You are a professional robber planning to rob houses along a street. Each house has a certain amount of money stashed, the only constraint stopping you from robbing each of them is that adjacent houses have security system connected and it will automatically contact the police if two adjacent houses were broken into on the same night.
Given a list of non-negative integers representing the amount of money of each house, determine the maximum amount of money you can rob tonight without alerting the police.
Example:
Input: [1,2,3,1]
Output: 4
Explanation: Rob house 1 (money = 1) and then rob house 3 (money = 3).

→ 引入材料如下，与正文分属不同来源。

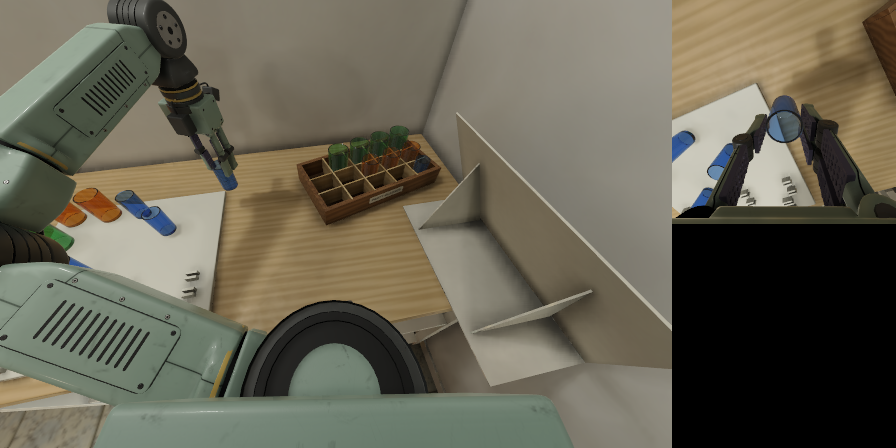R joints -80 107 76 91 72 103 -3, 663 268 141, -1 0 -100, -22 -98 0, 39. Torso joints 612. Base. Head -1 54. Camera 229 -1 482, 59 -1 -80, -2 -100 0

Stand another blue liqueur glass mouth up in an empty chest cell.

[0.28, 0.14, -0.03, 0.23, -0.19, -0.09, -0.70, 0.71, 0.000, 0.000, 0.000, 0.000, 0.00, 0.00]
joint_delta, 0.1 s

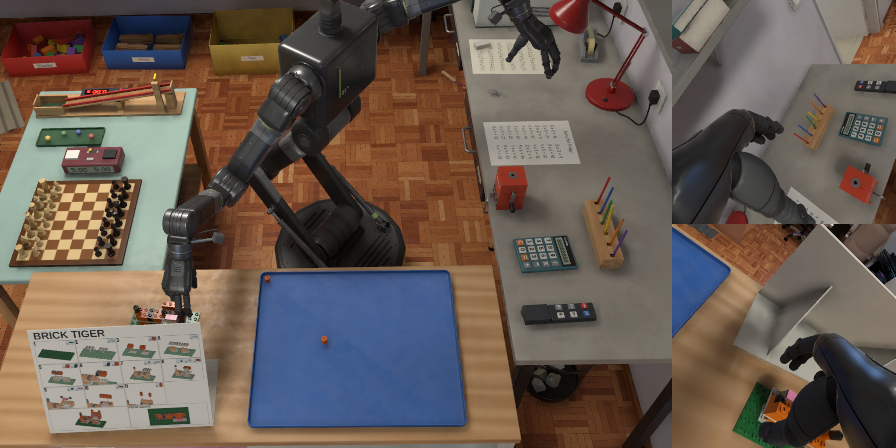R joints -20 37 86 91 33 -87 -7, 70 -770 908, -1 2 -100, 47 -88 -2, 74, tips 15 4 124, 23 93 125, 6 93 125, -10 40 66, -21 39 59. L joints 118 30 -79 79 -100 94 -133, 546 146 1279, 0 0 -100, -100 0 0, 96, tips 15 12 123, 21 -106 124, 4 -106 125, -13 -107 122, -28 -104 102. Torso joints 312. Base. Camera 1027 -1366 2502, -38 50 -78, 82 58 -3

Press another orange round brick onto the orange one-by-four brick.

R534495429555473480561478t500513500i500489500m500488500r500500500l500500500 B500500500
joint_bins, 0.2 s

Total amount you can rob = 1 + 3 = 4.
解釋下題目:
給定一個數組代表每個房子的金額,不能同時搶連續的兩個房子,求最大。
1. DP
實際耗時:0ms
public int rob(int[] nums) {
if (nums == null || nums.length == 0) {
return 0;
}
if (nums.length == 1) {
return nums[0];
}
int[][] dp = new int[nums.length][2];
//init
dp[0][0] = 0;
dp[0][1] = nums[0];
for (int i = 1; i < nums.length; i++) {
// if robber do not rob the house
dp[i][0] = Math.max(dp[i - 1][0], dp[i - 1][1]);
// robber rob the house
dp[i][1] = dp[i - 1][0] + nums[i];
}
return Math.max(dp[nums.length - 1][0], dp[nums.length - 1][1]);
}
踩過的坑:[]
??思路很簡單,創建一個二維數組,dp[i][0]代表不搶第i個房間的,而dp[i][1]則代表搶這個房間,不停繼續即可。做這種題目,包括類似遞歸的解法,一定要假設自己已經解出來了,然后再做,否則特別容易進入死胡同。